Beyond Collision Counts: A Behavioural Approach to Evaluating Road Safety Interventions
Measuring safety outcomes in fast-moving, complex environments is notoriously difficult - especially when incidents you would traditionally measure are rare. This presentation introduces a practical, behaviour-led evaluation method developed by SoMoCo for Transport for London (TfL).
TfL needed clarity on whether new pedestrian crossings at a busy London bus station were effectively improving pedestrian safety. Following a behavioural audit by SoMoCo, TfL installed Green Person Authority crossings, after the audit found that standard Puffin Crossings were unlikely to have the desired impact at this high-footfall site.
To evaluate whether safety outcomes had improved following installation, CCTV footage was used to identify near misses and safe crossings, with real-time video analytics of pedestrian movements. Matched time windows controlled for external factors, and a logic model explicitly linked observed pedestrian behaviours to desired safety outcomes.

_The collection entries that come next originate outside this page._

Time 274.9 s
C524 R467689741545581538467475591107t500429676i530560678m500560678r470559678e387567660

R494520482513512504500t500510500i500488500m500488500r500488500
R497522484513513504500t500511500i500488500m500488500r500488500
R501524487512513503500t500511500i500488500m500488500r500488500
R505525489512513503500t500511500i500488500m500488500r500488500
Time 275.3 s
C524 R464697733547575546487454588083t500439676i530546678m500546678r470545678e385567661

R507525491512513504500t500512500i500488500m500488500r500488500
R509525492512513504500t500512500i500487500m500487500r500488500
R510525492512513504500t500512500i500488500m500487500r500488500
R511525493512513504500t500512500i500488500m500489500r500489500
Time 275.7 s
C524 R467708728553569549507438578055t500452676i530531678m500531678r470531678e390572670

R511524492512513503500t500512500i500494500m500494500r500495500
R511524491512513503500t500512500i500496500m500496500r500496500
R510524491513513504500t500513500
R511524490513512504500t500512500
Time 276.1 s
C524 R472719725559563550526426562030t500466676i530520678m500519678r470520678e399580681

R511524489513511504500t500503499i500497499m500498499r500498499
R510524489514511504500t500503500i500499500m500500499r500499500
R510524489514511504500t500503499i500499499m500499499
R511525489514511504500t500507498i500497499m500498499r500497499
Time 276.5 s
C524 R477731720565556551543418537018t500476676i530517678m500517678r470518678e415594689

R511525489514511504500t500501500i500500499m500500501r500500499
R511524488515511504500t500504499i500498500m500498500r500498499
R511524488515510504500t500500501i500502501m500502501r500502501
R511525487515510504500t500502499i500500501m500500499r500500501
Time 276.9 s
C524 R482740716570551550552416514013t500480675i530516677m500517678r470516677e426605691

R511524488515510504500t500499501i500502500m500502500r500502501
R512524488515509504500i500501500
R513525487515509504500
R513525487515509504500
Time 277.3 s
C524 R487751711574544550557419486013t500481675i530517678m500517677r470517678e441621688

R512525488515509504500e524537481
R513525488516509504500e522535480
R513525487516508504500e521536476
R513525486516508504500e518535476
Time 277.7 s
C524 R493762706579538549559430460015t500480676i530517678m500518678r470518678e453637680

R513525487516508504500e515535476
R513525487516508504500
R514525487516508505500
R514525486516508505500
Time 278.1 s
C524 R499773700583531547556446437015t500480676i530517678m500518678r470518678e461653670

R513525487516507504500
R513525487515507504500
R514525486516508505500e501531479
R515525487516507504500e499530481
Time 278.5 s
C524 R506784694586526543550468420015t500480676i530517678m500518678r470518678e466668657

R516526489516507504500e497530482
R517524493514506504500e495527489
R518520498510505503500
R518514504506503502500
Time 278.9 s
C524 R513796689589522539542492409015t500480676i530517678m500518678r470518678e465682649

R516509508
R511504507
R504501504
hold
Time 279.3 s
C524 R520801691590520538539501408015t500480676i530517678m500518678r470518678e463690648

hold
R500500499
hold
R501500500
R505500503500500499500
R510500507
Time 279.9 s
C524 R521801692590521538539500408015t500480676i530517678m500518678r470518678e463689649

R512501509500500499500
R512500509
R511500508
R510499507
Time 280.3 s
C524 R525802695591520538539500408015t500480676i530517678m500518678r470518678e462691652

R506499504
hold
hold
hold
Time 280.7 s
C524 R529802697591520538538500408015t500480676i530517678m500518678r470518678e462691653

By measuring behaviour directly - instead of waiting for infrequent serious incidents – the researchers were better able to detect early indicators of improved safety. This proactive, behavioural evaluation method provides a robust alternative to collision-based evaluations, especially in high priority settings where incidents are rare but need for safety improvements is paramount.
The session will offer attendees practical guidance on designing real-world behavioural evaluations, outline common evaluation pitfalls (such as unclear definitions or poor data matching), and highlight the approach’s broad applicability. This framework is highly transferable to diverse contexts, including road safety, active travel and urban infrastructure interventions.
Dr Holly Hope Smith, Head of Behavioural Science, SoMoCo
Dr Holly Hope Smith is Head of Behavioural Science at SoMoCo and a Research Fellow at the University of Manchester. Holly specialises in applying behavioural science methodologies to transport safety and urban mobility challenges.
She has led influential evaluation projects across the UK, pioneering methods to measure behaviour change and improve intervention effectiveness in real-world, high-risk settings.